The recent accelerated progress in artificial intelligence (AI) suggests that the prospect of AI exceeding human intelligence is no longer just science fiction. Some AI researchers are seriously worried about whether we’ll be able to keep such advanced AI under human control, and whether it could lead to catastrophic outcomes where AI decides that humans are dispensable. A group of researchers on AI is using Analytica influence diagrams to map out arguments and scenarios to explore what we could do to avoid these risks. They are now attempting to quantify the AI risk and decision analysis with some assistance from Lumina.

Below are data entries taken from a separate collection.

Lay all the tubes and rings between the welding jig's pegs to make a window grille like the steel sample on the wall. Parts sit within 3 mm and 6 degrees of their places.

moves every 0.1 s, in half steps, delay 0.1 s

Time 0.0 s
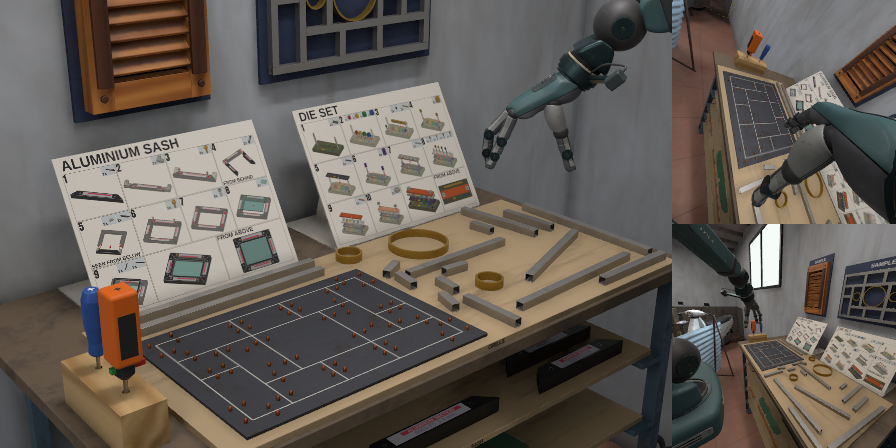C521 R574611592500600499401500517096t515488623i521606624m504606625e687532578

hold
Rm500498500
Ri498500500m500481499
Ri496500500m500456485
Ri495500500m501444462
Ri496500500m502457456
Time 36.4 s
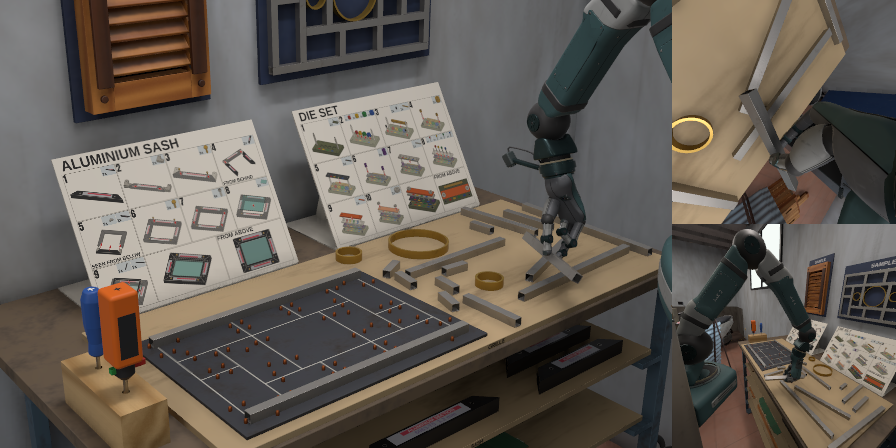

Numerous people have argued that AI might pose catastrophic or existential risks for the future of humanity. It is unclear whether we can design controls to ensure that high-level machine intelligence (HLMI) will align with human goals (the “alignment problem) –or whether an authoritarian human might use HLMI to dominate the rest of humanity. Notable books on the topic are Super intelligence by Nick Bostrom (Oxford UP, 2014) and Human Compatible by Stuart Russell (Viking, 2019).
However, these arguments vary in important ways and key assumptions have been subject to extensive question and dispute. How can we clarify the critical disputed assumptions (the cruxes) of these arguments and understand their implications? A group of seven AI Researchers engaged in the Modeling Transformative AI Risks (MTAIR) Project to grapple with these challenges.
The project team chose to use Analytica to draw influence diagrams to represent the elements of the scenarios and arguments for the first phase of research. In the second phase of research now underway, they aim to extend the analysis by quantifying selected forecasts, risks, scenarios and the effects of interventions – using probability distributions to express uncertainties.
The research team organized this work into sections represented by Analytica modules. They divided their exploration into seven chapters plus an introduction, each with primary co-author. Chapters include Analogies and General Priors on Intelligence, Paths to High-Level Machine Intelligence, Takeoff Speeds and Discontinuities, Safety Agendas, Failure Modes, and AI Takeover Scenarios.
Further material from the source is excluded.